A temporalidade cristã não é objetiva nem mensurável. Conclui Heidegger que “É um tempo sem ordem
própria, sem lugares fixos, etc. Não se pode encontrar esta temporalidade mediante qualquer tipo de
conceito objetivo de tempo. O quando não é objetivamente apreensível de modo algum.” ((Heidegger,
1995, p.104) A escatologia cristã não é compreensível a partir da filosofia, por isso ela ficou encoberta
desde o primeiro século depois de Cristo. Para a filosofia, o cristianismo é loucura.

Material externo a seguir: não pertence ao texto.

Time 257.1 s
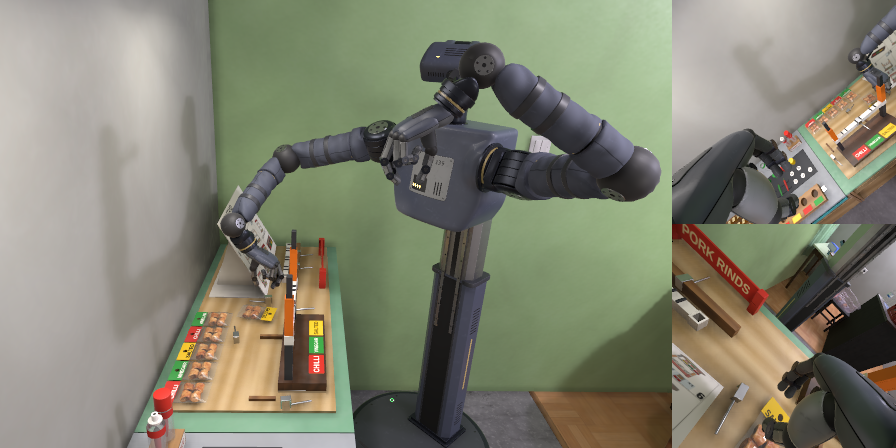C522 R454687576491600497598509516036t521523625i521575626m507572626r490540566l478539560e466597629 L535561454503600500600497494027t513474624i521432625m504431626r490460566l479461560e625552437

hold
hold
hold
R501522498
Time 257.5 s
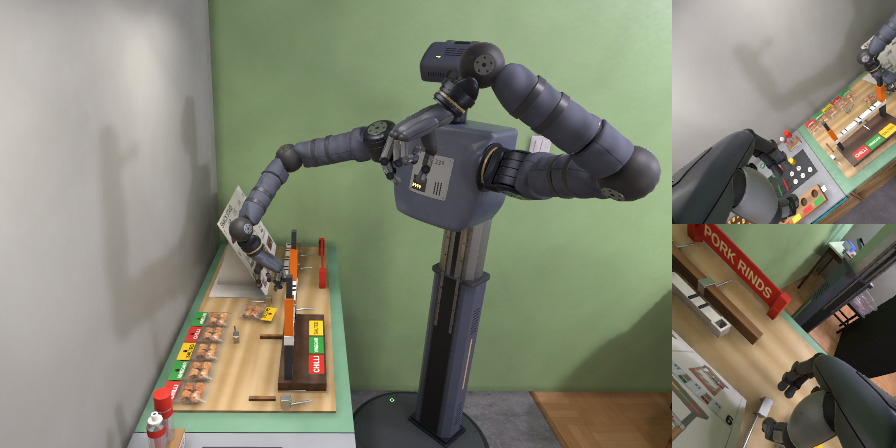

A descoberta da insegurança própria da vida fáctica cristã não se limita a ela. A indicação de que a
experiência de vida fáctica cristã vivencia a temporalidade enquanto tal indica que a insegurança é
característica de toda vida fáctica. O cristianismo é uma luta aberta contra a tendência de asseguramento
contra o histórico da vida fáctica, que encontra uma segurança ilusória na significatividade do mundo. Essa
segurança pode ser rompida a qualquer momento sem aviso.